Safe Policy Optimization with Local Feature (SPO-LF)
This is the source-code for implementing the algorithms in the paper "Safe Policy Optimization with Local Generalized Linear Function Approximations" which was presented in NeurIPS-21.
Installation
There is requirements.txt
in this repository. Except for the common modules (e.g., numpy, scipy), our source code depends on the following modules.
-
Mandatory
- Gym-MiniGrid (https://github.com/maximecb/gym-minigrid)

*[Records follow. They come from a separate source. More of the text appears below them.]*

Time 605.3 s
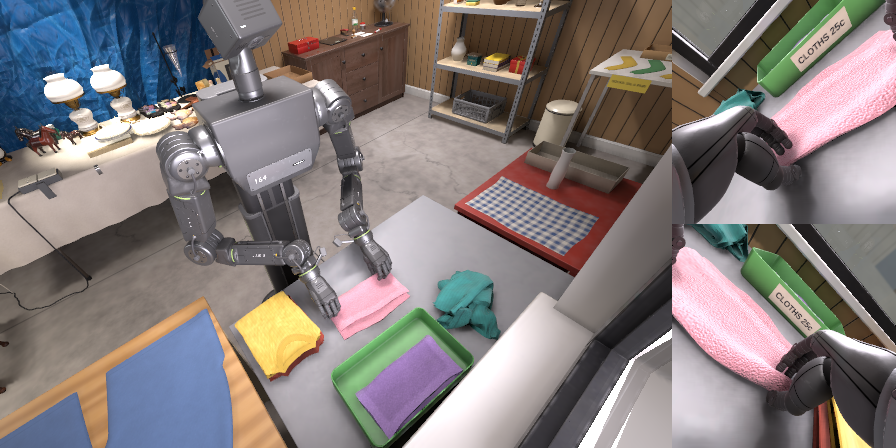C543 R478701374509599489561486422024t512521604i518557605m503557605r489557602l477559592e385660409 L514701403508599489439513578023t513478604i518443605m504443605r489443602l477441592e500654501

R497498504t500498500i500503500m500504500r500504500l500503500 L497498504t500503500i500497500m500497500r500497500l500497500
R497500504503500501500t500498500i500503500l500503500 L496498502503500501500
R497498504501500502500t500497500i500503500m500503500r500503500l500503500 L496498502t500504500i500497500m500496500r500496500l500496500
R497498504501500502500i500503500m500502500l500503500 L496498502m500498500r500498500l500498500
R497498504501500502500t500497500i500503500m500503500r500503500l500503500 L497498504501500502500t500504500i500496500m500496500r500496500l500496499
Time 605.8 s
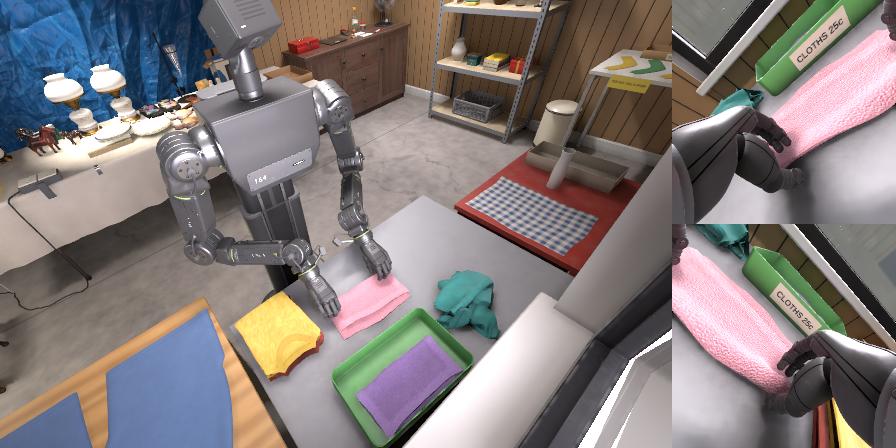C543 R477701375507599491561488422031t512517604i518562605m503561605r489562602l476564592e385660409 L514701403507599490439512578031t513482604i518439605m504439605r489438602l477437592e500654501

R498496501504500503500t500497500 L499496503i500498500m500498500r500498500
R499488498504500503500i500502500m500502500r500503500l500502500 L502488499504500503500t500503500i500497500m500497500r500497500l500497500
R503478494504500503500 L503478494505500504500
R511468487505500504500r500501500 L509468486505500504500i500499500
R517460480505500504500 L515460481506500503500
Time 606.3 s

- Hydra (https://github.com/facebookresearch/hydra)
- pymdptoolbox (https://github.com/sawcordwell/pymdptoolbox)
-
Optional
We also provide Dockerfile
in this repository, which can be used for reproducing our grid-world experiment.
Simulation configuration
We manage the simulation configuration using hydra. Configurations are listed in config.yaml
. For example, the algorithm to run should be chosen from the ones we implemented:
sim_type: {safe_glm, unsafe_glm, random, oracle, safe_gp_state, safe_gp_feature, safe_glm_stepwise}
Grid World Experiment
The source code necessary for our grid-world experiment is contained in /grid_world
folder. To run the simulation, for example, use the following commands.
cd grid_world
python main.py sim_type=safe_glm env.reuse_env=False
For the monte carlo simulation while comparing our proposed method with baselines, use the shell file, run.sh
.
We also provide a script for visualization. If you want to render how the agent behaves, use the following command.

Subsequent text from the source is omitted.